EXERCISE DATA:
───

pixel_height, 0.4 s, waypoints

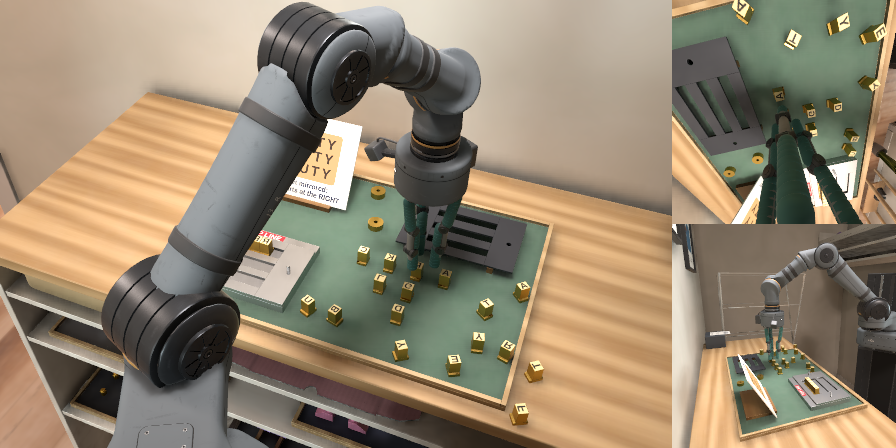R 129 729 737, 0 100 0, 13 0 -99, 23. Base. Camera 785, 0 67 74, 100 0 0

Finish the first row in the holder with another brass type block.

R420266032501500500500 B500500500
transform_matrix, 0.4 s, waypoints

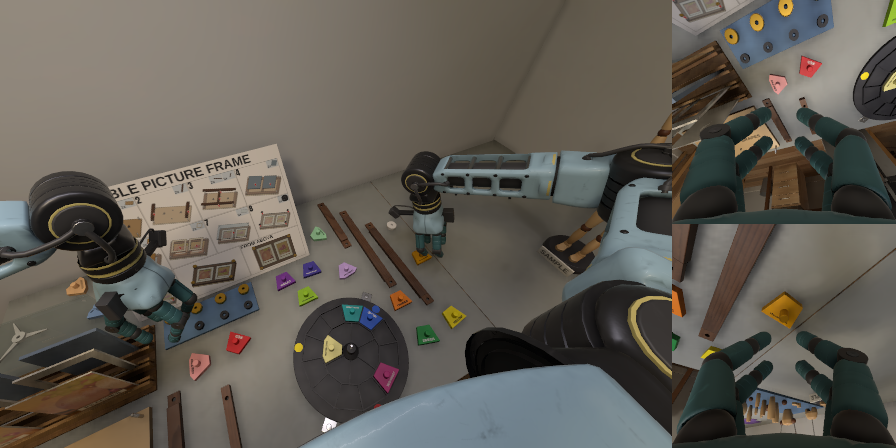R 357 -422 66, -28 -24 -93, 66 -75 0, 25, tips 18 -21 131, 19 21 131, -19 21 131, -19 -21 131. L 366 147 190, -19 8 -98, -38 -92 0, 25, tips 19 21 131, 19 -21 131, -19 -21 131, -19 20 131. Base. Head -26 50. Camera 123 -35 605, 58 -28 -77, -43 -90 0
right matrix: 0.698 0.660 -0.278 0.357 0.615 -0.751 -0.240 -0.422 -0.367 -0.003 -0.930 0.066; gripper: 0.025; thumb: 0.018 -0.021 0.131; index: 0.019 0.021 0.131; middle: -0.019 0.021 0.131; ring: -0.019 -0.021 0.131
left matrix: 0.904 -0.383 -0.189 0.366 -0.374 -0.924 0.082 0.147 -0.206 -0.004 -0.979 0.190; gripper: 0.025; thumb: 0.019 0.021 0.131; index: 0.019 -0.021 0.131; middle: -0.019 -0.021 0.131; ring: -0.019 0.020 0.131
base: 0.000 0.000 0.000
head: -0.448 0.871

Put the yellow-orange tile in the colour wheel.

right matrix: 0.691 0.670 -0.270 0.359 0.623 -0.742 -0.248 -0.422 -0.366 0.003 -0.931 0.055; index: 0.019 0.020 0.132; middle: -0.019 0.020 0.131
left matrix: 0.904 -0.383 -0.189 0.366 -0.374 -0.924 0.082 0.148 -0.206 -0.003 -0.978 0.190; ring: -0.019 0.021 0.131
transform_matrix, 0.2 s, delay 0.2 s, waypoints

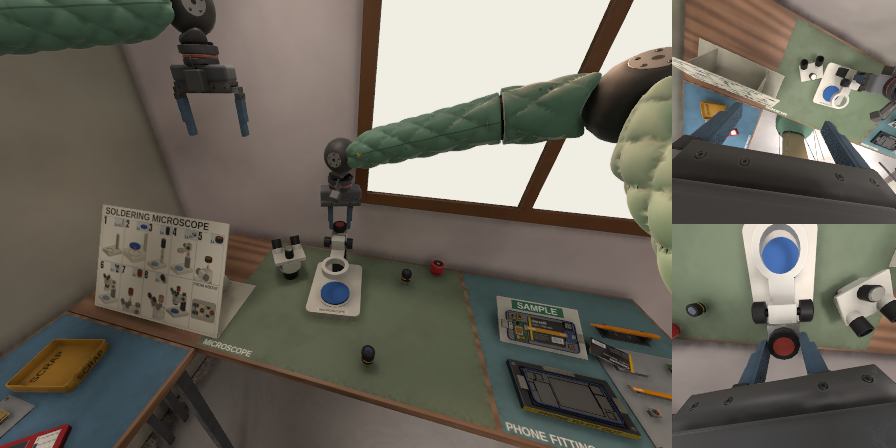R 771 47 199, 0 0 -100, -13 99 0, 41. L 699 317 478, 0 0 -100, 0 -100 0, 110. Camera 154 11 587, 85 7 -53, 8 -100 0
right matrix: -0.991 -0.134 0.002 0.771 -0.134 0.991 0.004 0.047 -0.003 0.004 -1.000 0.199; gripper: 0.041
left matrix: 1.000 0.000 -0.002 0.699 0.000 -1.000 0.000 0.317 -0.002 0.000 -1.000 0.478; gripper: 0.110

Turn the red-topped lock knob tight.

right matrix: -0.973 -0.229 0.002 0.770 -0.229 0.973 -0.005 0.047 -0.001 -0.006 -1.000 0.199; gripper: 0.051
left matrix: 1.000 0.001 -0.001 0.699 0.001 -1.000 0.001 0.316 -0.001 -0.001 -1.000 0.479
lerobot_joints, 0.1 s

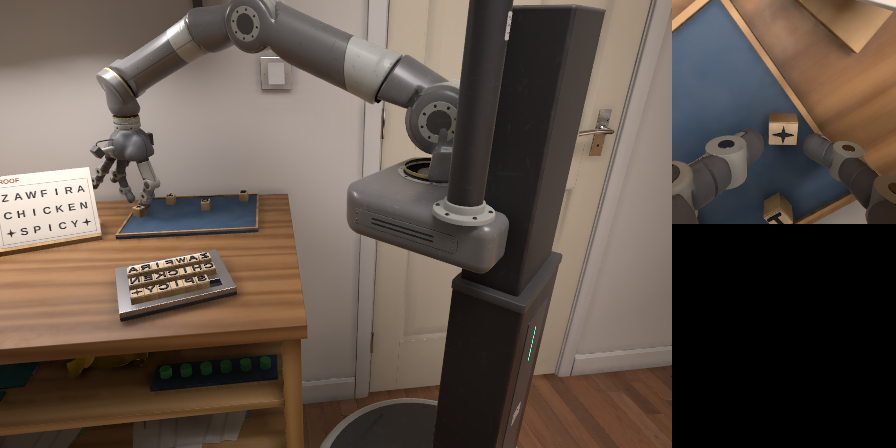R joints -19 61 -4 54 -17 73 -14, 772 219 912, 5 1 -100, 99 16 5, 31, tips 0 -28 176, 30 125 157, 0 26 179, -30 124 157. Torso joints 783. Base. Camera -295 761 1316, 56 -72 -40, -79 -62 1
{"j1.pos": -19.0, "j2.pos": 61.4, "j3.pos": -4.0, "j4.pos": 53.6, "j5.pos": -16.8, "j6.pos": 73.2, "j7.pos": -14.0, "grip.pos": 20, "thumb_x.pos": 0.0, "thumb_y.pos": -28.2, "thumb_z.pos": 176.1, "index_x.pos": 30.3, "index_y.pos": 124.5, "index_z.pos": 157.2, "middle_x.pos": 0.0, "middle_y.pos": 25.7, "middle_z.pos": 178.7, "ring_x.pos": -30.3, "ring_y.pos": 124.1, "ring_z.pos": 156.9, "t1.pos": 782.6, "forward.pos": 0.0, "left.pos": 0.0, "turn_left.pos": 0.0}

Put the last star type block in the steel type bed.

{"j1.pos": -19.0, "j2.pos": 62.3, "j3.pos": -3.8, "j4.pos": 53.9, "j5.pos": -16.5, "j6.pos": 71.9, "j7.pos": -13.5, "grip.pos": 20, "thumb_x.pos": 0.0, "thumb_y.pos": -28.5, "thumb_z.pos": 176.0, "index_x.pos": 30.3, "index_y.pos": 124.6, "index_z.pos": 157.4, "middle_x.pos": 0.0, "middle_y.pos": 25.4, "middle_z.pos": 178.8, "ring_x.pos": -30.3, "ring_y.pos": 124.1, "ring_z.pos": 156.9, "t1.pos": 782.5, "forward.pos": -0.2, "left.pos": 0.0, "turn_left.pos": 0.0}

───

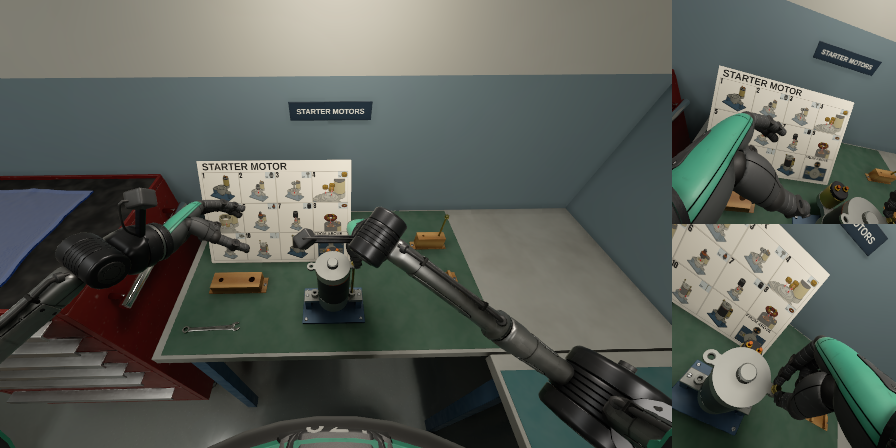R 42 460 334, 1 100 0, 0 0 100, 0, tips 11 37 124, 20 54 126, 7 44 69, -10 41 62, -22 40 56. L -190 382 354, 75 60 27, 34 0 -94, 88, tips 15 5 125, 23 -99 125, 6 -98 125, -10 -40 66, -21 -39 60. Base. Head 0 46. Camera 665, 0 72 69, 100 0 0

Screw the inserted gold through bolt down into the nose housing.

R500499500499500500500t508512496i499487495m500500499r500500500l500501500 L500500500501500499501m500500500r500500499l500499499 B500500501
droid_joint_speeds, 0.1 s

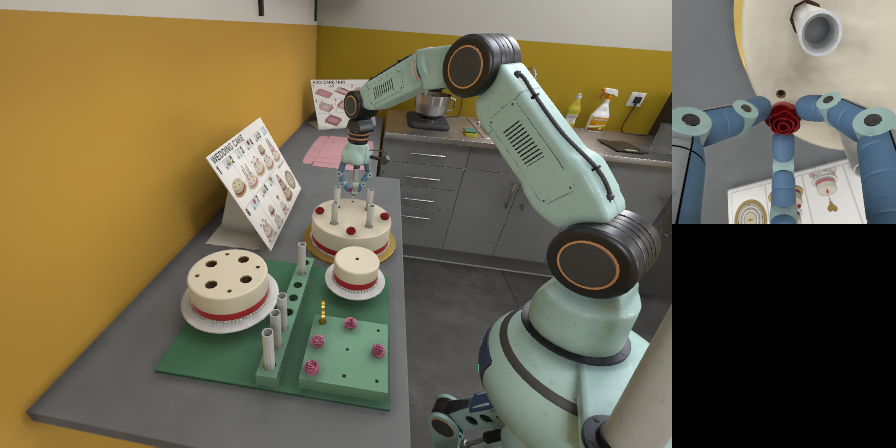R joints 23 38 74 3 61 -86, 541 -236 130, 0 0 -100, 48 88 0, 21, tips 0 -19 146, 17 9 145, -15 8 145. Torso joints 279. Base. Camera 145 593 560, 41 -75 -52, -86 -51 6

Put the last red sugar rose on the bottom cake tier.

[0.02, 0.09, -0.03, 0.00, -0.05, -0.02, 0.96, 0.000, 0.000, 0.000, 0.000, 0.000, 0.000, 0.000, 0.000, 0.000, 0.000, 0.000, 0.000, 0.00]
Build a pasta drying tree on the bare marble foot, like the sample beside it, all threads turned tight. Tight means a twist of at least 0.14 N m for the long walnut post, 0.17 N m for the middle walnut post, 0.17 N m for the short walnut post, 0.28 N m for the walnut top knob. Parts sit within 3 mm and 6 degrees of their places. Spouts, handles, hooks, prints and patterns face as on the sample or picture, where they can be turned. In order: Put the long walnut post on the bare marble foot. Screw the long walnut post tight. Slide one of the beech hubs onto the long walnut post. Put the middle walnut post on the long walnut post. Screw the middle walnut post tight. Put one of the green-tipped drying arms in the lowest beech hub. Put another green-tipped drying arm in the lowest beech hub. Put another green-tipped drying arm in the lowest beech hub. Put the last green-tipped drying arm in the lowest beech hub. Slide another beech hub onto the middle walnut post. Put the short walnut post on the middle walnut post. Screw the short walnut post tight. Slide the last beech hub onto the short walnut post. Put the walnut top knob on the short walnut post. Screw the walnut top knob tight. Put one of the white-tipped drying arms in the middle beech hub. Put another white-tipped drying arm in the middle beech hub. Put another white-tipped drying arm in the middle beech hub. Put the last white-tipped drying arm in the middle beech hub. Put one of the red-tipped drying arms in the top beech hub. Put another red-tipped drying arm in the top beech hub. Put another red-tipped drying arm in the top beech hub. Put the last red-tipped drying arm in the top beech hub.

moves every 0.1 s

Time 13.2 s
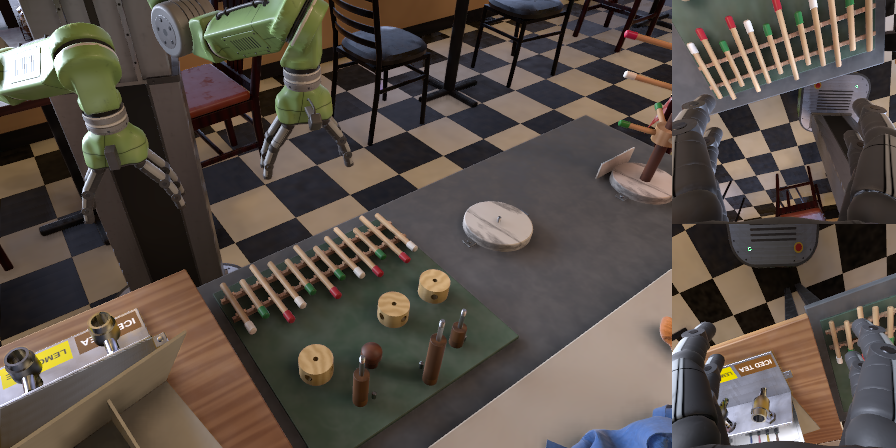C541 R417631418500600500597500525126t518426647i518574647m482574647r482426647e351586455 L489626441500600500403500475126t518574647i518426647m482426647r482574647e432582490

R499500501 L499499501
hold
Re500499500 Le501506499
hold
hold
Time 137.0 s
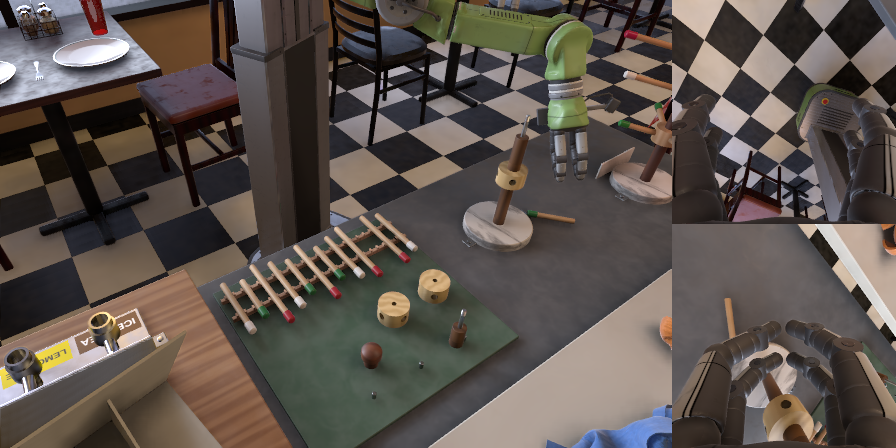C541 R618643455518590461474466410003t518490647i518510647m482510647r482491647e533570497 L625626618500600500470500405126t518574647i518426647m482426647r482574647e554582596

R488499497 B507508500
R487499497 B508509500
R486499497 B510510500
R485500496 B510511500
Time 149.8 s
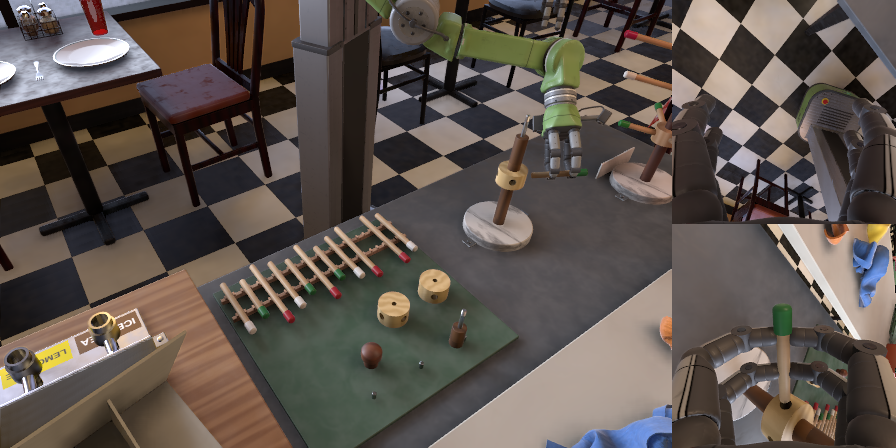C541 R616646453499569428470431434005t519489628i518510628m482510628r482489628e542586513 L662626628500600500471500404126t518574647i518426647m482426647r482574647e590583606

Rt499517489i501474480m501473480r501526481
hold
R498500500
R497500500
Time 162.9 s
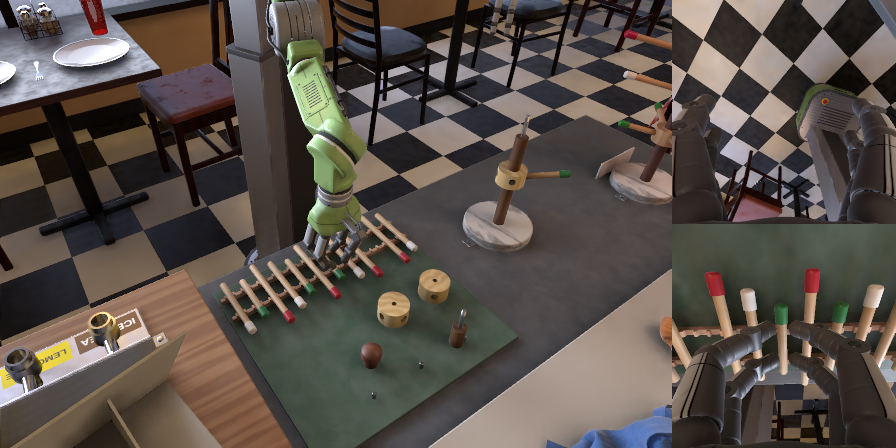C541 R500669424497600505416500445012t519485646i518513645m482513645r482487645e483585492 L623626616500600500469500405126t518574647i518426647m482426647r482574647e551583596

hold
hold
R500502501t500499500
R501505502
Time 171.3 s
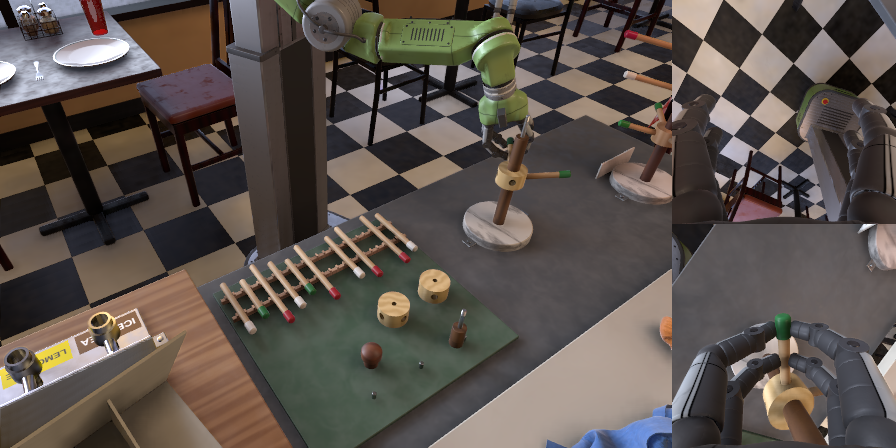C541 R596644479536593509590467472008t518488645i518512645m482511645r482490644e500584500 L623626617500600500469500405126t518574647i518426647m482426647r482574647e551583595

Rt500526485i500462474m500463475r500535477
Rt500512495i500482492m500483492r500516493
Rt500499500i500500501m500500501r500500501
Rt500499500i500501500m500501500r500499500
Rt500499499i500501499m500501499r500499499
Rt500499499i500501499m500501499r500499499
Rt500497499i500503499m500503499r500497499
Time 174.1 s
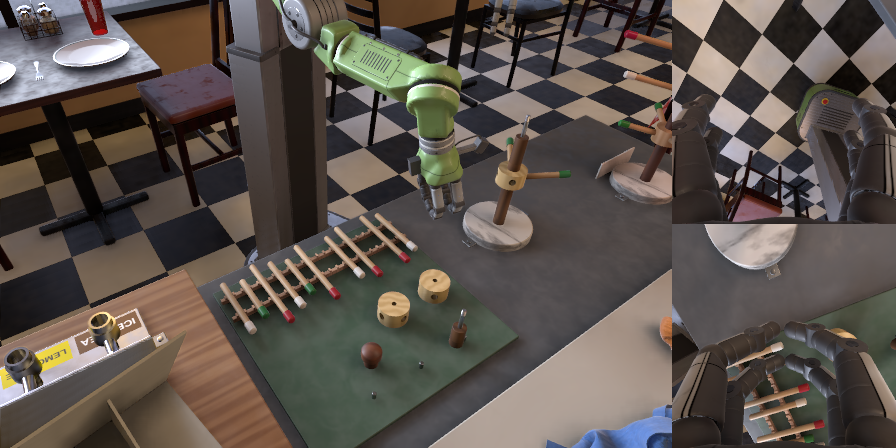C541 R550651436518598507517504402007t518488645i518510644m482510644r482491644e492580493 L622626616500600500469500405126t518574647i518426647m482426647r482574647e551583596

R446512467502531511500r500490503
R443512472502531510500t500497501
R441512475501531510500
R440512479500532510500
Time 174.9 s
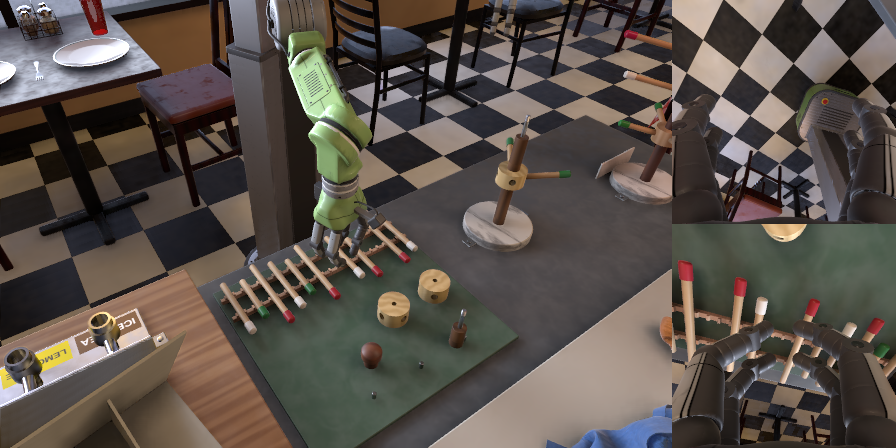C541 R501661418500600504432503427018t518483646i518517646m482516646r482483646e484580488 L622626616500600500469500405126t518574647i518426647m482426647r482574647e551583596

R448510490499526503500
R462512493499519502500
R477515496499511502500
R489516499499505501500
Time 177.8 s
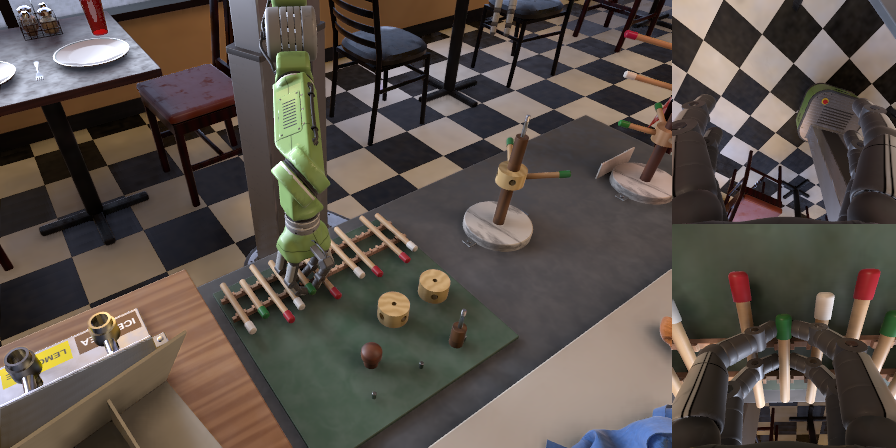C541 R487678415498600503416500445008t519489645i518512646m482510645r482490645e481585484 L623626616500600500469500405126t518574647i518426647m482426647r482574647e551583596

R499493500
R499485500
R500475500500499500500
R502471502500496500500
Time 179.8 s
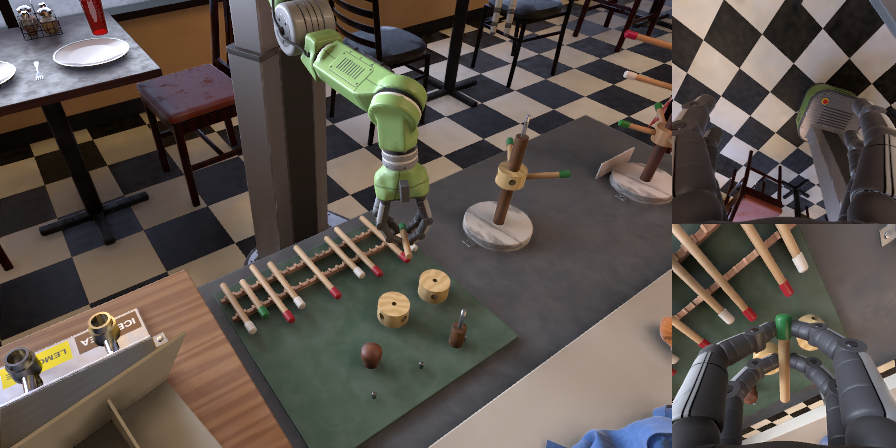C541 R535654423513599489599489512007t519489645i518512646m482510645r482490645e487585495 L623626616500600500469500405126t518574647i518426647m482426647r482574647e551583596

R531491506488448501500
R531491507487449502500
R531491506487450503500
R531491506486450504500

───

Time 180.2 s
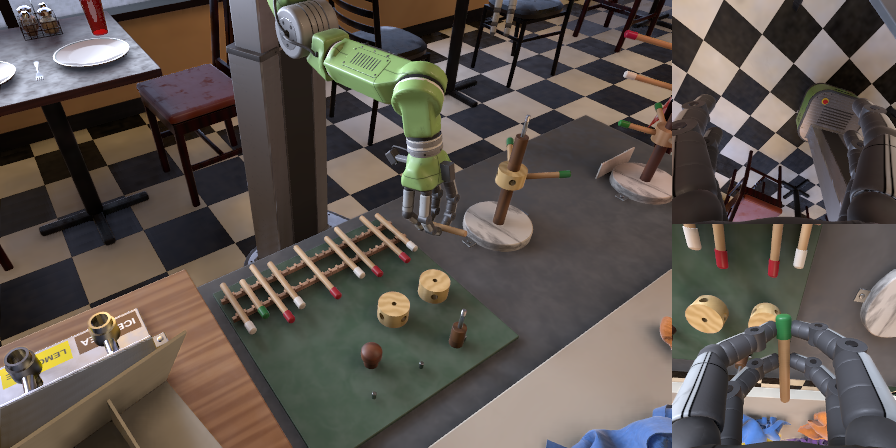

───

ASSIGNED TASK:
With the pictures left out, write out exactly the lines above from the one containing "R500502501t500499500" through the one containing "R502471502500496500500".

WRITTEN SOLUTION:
R500502501t500499500
R501505502
Time 171.3 s
C541 R596644479536593509590467472008t518488645i518512645m482511645r482490644e500584500 L623626617500600500469500405126t518574647i518426647m482426647r482574647e551583595

Rt500526485i500462474m500463475r500535477
Rt500512495i500482492m500483492r500516493
Rt500499500i500500501m500500501r500500501
Rt500499500i500501500m500501500r500499500
Rt500499499i500501499m500501499r500499499
Rt500499499i500501499m500501499r500499499
Rt500497499i500503499m500503499r500497499
Time 174.1 s
C541 R550651436518598507517504402007t518488645i518510644m482510644r482491644e492580493 L622626616500600500469500405126t518574647i518426647m482426647r482574647e551583596

R446512467502531511500r500490503
R443512472502531510500t500497501
R441512475501531510500
R440512479500532510500
Time 174.9 s
C541 R501661418500600504432503427018t518483646i518517646m482516646r482483646e484580488 L622626616500600500469500405126t518574647i518426647m482426647r482574647e551583596

R448510490499526503500
R462512493499519502500
R477515496499511502500
R489516499499505501500
Time 177.8 s
C541 R487678415498600503416500445008t519489645i518512646m482510645r482490645e481585484 L623626616500600500469500405126t518574647i518426647m482426647r482574647e551583596

R499493500
R499485500
R500475500500499500500
R502471502500496500500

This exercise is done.